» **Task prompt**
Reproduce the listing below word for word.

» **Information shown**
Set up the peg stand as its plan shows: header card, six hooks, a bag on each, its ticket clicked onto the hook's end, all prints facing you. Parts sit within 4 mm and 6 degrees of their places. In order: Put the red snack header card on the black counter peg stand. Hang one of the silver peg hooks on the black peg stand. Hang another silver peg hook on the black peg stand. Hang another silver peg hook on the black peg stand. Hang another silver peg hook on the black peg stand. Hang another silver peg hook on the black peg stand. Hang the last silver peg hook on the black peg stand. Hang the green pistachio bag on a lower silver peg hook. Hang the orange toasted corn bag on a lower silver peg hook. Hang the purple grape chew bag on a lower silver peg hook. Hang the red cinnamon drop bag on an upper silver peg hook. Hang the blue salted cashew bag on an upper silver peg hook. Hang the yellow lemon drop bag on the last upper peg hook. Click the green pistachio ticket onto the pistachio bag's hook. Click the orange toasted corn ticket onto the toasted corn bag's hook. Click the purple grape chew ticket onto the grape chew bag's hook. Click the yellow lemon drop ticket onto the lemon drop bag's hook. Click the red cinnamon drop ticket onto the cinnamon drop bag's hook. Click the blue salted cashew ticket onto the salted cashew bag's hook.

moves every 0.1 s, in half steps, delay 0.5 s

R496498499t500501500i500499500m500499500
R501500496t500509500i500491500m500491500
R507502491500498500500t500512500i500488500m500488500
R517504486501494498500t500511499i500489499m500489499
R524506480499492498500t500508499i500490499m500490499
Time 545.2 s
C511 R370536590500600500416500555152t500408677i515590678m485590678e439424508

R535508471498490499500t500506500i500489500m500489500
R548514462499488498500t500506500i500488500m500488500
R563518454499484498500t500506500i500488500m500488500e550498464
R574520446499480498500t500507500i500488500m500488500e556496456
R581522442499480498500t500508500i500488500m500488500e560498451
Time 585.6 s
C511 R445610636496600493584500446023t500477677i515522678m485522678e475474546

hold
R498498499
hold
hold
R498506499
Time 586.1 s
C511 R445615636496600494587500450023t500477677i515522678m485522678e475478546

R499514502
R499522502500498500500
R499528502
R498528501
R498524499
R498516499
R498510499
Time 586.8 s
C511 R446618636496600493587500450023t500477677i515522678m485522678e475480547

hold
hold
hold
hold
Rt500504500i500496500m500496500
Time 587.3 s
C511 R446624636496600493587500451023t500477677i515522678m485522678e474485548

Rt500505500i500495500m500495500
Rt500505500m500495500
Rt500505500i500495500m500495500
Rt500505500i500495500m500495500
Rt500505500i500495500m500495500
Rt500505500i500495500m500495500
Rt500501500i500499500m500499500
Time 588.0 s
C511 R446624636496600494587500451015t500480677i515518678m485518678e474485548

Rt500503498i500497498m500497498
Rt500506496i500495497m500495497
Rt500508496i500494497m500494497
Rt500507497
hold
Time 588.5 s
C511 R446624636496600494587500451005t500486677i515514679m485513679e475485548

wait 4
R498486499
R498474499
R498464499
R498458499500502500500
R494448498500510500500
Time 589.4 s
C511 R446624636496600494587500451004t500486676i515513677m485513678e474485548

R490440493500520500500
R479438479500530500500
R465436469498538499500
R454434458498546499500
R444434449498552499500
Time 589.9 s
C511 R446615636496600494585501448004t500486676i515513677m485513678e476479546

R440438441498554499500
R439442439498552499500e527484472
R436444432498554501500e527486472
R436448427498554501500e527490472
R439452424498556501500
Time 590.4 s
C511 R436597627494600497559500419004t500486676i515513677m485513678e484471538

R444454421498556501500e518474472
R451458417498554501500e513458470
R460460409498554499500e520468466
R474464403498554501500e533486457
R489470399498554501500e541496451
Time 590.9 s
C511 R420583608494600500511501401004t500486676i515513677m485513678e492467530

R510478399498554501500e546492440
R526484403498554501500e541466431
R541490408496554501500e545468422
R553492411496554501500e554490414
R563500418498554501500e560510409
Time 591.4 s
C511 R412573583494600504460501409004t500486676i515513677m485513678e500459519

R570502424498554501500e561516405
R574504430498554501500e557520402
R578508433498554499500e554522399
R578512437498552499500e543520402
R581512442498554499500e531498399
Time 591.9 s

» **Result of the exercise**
Set up the peg stand as its plan shows: header card, six hooks, a bag on each, its ticket clicked onto the hook's end, all prints facing you. Parts sit within 4 mm and 6 degrees of their places. In order: Put the red snack header card on the black counter peg stand. Hang one of the silver peg hooks on the black peg stand. Hang another silver peg hook on the black peg stand. Hang another silver peg hook on the black peg stand. Hang another silver peg hook on the black peg stand. Hang another silver peg hook on the black peg stand. Hang the last silver peg hook on the black peg stand. Hang the green pistachio bag on a lower silver peg hook. Hang the orange toasted corn bag on a lower silver peg hook. Hang the purple grape chew bag on a lower silver peg hook. Hang the red cinnamon drop bag on an upper silver peg hook. Hang the blue salted cashew bag on an upper silver peg hook. Hang the yellow lemon drop bag on the last upper peg hook. Click the green pistachio ticket onto the pistachio bag's hook. Click the orange toasted corn ticket onto the toasted corn bag's hook. Click the purple grape chew ticket onto the grape chew bag's hook. Click the yellow lemon drop ticket onto the lemon drop bag's hook. Click the red cinnamon drop ticket onto the cinnamon drop bag's hook. Click the blue salted cashew ticket onto the salted cashew bag's hook.

moves every 0.1 s, in half steps, delay 0.5 s

R496498499t500501500i500499500m500499500
R501500496t500509500i500491500m500491500
R507502491500498500500t500512500i500488500m500488500
R517504486501494498500t500511499i500489499m500489499
R524506480499492498500t500508499i500490499m500490499
Time 545.2 s
C511 R370536590500600500416500555152t500408677i515590678m485590678e439424508

R535508471498490499500t500506500i500489500m500489500
R548514462499488498500t500506500i500488500m500488500
R563518454499484498500t500506500i500488500m500488500e550498464
R574520446499480498500t500507500i500488500m500488500e556496456
R581522442499480498500t500508500i500488500m500488500e560498451
Time 585.6 s
C511 R445610636496600493584500446023t500477677i515522678m485522678e475474546

hold
R498498499
hold
hold
R498506499
Time 586.1 s
C511 R445615636496600494587500450023t500477677i515522678m485522678e475478546

R499514502
R499522502500498500500
R499528502
R498528501
R498524499
R498516499
R498510499
Time 586.8 s
C511 R446618636496600493587500450023t500477677i515522678m485522678e475480547

hold
hold
hold
hold
Rt500504500i500496500m500496500
Time 587.3 s
C511 R446624636496600493587500451023t500477677i515522678m485522678e474485548

Rt500505500i500495500m500495500
Rt500505500m500495500
Rt500505500i500495500m500495500
Rt500505500i500495500m500495500
Rt500505500i500495500m500495500
Rt500505500i500495500m500495500
Rt500501500i500499500m500499500
Time 588.0 s
C511 R446624636496600494587500451015t500480677i515518678m485518678e474485548

Rt500503498i500497498m500497498
Rt500506496i500495497m500495497
Rt500508496i500494497m500494497
Rt500507497
hold
Time 588.5 s
C511 R446624636496600494587500451005t500486677i515514679m485513679e475485548

wait 4
R498486499
R498474499
R498464499
R498458499500502500500
R494448498500510500500
Time 589.4 s
C511 R446624636496600494587500451004t500486676i515513677m485513678e474485548

R490440493500520500500
R479438479500530500500
R465436469498538499500
R454434458498546499500
R444434449498552499500
Time 589.9 s
C511 R446615636496600494585501448004t500486676i515513677m485513678e476479546

R440438441498554499500
R439442439498552499500e527484472
R436444432498554501500e527486472
R436448427498554501500e527490472
R439452424498556501500
Time 590.4 s
C511 R436597627494600497559500419004t500486676i515513677m485513678e484471538

R444454421498556501500e518474472
R451458417498554501500e513458470
R460460409498554499500e520468466
R474464403498554501500e533486457
R489470399498554501500e541496451
Time 590.9 s
C511 R420583608494600500511501401004t500486676i515513677m485513678e492467530

R510478399498554501500e546492440
R526484403498554501500e541466431
R541490408496554501500e545468422
R553492411496554501500e554490414
R563500418498554501500e560510409
Time 591.4 s
C511 R412573583494600504460501409004t500486676i515513677m485513678e500459519

R570502424498554501500e561516405
R574504430498554501500e557520402
R578508433498554499500e554522399
R578512437498552499500e543520402
R581512442498554499500e531498399
Time 591.9 s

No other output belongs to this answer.